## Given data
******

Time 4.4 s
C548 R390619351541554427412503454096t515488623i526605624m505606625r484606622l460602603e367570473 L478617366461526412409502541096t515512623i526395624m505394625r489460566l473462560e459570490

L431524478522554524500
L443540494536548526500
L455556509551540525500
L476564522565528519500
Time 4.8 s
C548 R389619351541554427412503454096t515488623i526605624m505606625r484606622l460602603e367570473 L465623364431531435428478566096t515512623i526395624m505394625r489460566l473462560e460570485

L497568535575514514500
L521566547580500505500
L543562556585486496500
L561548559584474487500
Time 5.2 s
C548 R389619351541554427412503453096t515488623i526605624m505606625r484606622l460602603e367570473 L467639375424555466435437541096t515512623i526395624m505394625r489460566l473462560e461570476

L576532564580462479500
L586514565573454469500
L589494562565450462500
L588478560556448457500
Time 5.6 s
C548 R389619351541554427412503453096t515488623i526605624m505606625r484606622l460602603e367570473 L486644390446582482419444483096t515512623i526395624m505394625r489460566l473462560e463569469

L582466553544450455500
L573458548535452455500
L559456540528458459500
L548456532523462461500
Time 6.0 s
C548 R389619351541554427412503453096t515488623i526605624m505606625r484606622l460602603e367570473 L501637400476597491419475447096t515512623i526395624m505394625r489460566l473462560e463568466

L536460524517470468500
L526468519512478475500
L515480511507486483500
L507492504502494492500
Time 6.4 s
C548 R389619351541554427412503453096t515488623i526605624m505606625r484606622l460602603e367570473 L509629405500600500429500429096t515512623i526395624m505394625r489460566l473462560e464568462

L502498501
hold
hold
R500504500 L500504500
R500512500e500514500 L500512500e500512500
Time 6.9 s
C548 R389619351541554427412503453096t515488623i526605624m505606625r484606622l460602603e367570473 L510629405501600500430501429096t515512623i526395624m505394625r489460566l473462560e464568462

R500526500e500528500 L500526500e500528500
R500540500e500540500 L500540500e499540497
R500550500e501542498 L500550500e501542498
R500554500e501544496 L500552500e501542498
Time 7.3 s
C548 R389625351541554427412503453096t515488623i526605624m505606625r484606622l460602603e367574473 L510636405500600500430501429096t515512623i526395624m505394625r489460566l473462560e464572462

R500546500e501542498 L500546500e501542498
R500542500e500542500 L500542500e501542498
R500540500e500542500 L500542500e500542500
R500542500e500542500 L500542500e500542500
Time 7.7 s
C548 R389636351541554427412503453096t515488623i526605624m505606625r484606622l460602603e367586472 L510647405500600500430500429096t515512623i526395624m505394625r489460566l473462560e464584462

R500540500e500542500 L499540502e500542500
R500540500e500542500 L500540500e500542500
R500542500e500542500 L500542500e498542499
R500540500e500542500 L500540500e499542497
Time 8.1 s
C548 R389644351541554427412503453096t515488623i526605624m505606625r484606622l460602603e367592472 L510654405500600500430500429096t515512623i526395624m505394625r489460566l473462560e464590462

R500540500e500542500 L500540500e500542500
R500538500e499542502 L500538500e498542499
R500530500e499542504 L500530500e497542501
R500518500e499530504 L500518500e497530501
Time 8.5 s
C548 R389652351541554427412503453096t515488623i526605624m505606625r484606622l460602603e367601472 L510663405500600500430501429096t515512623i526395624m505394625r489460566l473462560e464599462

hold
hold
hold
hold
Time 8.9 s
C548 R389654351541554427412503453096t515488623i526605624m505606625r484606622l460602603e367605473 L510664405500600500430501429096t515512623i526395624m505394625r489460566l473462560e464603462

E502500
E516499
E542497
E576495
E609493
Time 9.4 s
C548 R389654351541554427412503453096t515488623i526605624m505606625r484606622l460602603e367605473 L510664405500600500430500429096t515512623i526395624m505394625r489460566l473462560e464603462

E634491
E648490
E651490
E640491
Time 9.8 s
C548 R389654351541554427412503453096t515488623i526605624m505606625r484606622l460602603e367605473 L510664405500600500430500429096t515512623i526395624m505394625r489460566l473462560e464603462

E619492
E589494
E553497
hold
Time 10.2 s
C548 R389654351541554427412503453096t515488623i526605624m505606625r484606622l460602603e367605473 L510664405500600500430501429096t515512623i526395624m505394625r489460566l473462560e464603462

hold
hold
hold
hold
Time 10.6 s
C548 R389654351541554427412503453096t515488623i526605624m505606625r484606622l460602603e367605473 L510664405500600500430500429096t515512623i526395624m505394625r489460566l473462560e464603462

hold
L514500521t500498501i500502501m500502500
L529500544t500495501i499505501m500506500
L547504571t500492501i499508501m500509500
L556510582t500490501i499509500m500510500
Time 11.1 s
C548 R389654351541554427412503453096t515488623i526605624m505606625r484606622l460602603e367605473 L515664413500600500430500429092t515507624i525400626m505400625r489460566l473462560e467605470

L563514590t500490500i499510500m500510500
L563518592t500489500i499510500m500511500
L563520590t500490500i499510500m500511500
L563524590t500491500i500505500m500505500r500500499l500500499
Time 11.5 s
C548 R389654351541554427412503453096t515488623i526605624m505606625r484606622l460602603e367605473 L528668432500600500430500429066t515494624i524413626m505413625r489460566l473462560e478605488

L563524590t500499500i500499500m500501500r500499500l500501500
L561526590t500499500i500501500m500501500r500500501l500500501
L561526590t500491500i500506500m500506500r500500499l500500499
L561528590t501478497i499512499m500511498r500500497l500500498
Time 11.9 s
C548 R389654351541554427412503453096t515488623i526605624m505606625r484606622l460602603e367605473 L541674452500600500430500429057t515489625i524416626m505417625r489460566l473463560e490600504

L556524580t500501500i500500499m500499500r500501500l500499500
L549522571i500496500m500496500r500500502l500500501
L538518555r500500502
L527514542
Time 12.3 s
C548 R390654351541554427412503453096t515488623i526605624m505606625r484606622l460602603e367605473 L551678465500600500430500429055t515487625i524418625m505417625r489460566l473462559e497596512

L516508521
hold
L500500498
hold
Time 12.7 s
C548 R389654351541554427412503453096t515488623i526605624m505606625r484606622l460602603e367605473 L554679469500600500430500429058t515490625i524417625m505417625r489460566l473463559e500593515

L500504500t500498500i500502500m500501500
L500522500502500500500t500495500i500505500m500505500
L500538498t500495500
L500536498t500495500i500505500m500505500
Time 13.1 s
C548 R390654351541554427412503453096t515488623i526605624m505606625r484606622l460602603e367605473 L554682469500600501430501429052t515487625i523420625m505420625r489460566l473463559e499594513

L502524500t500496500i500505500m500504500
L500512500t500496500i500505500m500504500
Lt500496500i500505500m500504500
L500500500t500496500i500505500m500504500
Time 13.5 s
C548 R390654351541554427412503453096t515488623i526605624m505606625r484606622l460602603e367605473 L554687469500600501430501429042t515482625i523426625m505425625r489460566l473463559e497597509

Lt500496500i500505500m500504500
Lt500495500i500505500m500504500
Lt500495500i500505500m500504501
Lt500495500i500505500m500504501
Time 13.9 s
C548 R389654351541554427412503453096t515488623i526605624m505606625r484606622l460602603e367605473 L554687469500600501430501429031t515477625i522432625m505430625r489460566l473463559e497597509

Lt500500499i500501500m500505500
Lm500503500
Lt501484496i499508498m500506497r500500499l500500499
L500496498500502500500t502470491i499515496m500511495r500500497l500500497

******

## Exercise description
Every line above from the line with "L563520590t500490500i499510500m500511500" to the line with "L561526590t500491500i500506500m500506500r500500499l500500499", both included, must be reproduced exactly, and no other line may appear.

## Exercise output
L563520590t500490500i499510500m500511500
L563524590t500491500i500505500m500505500r500500499l500500499
Time 11.5 s
C548 R389654351541554427412503453096t515488623i526605624m505606625r484606622l460602603e367605473 L528668432500600500430500429066t515494624i524413626m505413625r489460566l473462560e478605488

L563524590t500499500i500499500m500501500r500499500l500501500
L561526590t500499500i500501500m500501500r500500501l500500501
L561526590t500491500i500506500m500506500r500500499l500500499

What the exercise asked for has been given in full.